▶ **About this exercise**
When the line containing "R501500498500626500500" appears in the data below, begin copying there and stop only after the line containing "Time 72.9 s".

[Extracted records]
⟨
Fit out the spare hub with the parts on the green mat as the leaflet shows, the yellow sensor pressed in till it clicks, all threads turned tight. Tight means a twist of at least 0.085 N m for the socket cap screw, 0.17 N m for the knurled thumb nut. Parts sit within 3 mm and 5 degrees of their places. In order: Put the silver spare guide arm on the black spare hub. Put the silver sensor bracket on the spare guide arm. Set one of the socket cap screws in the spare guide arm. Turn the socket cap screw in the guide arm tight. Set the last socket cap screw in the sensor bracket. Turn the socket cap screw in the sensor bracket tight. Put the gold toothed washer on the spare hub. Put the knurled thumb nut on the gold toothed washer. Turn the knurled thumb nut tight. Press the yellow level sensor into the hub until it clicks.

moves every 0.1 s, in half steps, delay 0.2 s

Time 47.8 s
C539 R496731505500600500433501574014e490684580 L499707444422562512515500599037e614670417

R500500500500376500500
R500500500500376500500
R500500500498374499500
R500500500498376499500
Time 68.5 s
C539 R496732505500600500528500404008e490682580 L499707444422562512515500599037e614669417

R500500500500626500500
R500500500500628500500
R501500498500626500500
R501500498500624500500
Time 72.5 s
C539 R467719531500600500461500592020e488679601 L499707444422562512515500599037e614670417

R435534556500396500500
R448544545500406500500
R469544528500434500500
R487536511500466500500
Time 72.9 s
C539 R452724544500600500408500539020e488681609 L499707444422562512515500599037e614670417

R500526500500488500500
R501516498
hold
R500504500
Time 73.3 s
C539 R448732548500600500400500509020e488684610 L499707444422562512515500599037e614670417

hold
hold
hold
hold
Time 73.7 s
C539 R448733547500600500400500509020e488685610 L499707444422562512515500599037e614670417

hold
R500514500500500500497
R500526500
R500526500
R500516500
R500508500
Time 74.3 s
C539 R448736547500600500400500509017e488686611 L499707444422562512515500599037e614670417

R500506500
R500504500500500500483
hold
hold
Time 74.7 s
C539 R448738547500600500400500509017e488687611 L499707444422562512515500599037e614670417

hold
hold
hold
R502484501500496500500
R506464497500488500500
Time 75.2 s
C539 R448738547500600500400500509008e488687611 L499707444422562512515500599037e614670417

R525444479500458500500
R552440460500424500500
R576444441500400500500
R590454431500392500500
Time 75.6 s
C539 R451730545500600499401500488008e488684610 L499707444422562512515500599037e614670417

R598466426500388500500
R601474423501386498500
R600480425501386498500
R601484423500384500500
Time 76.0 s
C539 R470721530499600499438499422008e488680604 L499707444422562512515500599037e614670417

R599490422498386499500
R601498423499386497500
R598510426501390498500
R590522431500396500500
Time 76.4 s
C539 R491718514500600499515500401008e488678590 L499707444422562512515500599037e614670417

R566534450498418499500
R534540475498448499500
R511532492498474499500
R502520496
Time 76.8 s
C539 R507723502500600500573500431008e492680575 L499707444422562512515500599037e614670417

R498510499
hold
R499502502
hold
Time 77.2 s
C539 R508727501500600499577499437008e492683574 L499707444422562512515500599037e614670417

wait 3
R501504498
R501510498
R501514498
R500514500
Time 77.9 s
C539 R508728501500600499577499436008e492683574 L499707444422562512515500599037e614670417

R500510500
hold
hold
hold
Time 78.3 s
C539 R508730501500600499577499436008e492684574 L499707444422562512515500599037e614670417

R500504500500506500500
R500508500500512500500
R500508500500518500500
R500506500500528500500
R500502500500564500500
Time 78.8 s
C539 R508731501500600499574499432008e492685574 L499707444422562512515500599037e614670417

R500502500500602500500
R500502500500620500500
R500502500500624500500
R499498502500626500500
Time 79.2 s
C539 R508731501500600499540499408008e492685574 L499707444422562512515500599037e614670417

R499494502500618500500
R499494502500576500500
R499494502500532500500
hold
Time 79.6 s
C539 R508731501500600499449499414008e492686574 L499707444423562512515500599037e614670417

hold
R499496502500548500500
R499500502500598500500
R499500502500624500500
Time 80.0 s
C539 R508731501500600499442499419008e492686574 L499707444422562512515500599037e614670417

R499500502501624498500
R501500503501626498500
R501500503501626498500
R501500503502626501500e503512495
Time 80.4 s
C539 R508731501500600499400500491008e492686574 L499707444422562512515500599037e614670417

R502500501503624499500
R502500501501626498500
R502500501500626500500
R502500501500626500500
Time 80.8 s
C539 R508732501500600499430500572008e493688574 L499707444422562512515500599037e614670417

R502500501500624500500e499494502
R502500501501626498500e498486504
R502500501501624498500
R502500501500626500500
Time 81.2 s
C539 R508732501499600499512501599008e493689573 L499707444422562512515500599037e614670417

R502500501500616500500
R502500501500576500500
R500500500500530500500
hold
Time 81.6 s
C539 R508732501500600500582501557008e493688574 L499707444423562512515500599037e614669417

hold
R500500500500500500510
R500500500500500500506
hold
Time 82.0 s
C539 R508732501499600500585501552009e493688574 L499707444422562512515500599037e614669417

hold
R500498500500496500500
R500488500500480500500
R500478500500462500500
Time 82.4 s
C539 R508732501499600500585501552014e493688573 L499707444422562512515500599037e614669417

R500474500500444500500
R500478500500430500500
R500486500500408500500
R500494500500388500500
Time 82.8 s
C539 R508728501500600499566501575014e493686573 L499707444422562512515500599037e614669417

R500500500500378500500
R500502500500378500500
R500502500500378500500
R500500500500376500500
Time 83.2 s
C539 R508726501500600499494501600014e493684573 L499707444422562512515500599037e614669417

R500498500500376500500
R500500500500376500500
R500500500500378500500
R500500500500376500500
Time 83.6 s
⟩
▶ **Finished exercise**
R501500498500626500500
R501500498500624500500
Time 72.5 s
C539 R467719531500600500461500592020e488679601 L499707444422562512515500599037e614670417

R435534556500396500500
R448544545500406500500
R469544528500434500500
R487536511500466500500
Time 72.9 s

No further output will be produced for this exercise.